Foreign direct investment - companies setting up operations in another country - surged by 40 per cent in 1998 to hit a record of $644bn (pounds 402bn), according to the UN's Conference on Trade and Development (Unctad).

It said investment flows were expected to hit another record this year. But Unctad also said it was concerned about growing disquiet among Third World countries about the impact on local workforces and the environment. "A failure by transnational corporations to be constructive ... could exacerbate a backlash already seen against liberalisation policies in some quarters," it said in its World Investment Report.

It contrasted the multinationals' active lobbying for local governments to respect international laws protecting their foreign investments with their "aversion to binding international legal standards regarding corporate operations".
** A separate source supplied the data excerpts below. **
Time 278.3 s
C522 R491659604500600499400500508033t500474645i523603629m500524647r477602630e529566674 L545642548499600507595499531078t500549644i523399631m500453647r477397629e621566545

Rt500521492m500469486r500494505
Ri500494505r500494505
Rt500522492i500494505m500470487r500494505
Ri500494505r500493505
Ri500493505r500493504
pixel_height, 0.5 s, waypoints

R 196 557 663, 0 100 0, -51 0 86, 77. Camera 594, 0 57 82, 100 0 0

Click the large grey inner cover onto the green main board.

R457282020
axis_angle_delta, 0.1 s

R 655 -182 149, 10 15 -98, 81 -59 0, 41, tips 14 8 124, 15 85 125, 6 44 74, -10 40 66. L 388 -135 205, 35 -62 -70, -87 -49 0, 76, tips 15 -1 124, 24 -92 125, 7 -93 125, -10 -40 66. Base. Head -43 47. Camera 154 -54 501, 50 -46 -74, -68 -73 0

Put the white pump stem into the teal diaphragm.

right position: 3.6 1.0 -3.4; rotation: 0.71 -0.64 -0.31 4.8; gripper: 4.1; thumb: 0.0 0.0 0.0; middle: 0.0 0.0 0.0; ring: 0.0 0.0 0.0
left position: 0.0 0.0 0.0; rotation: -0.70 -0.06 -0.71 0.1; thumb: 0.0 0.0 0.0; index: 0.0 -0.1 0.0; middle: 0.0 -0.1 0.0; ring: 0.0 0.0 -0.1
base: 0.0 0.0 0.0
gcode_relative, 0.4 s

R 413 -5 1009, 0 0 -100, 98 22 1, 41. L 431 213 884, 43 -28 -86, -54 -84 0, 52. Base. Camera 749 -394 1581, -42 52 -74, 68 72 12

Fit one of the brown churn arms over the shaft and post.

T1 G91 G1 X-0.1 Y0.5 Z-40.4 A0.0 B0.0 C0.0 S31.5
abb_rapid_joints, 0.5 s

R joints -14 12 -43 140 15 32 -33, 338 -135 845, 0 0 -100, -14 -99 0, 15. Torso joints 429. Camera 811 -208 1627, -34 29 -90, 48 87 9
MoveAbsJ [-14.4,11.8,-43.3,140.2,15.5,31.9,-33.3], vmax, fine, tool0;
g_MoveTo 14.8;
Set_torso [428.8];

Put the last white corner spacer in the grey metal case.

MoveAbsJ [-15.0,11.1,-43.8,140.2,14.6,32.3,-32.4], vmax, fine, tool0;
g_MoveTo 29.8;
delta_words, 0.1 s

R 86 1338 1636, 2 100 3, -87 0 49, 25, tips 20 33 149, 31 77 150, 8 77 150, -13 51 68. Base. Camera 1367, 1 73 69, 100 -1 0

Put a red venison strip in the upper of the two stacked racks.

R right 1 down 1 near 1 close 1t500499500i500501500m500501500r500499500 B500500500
Lynn Mytelka, Unctad investment director, said: "Transnational corporations have to be told that they have to be responsible corporate citizens and increase their social responsibility. You have to balance rights and responsibilities." But she said it was up to the host countries to toughen up legislation. "If you don't have traffic lights, people will think they can come in and ride everywhere - even on the sidewalk," she said.

Unctad's concerns included the failure of transnationals to invest in hi-tech facilities, the focus on non-tradable sectors such as financials which did not benefit the host country's current account, and the export of polluting industries to the Third World.

Christian Aid, the charity, said the report showed that "premature" liberalisation could harm the economies of the host countries.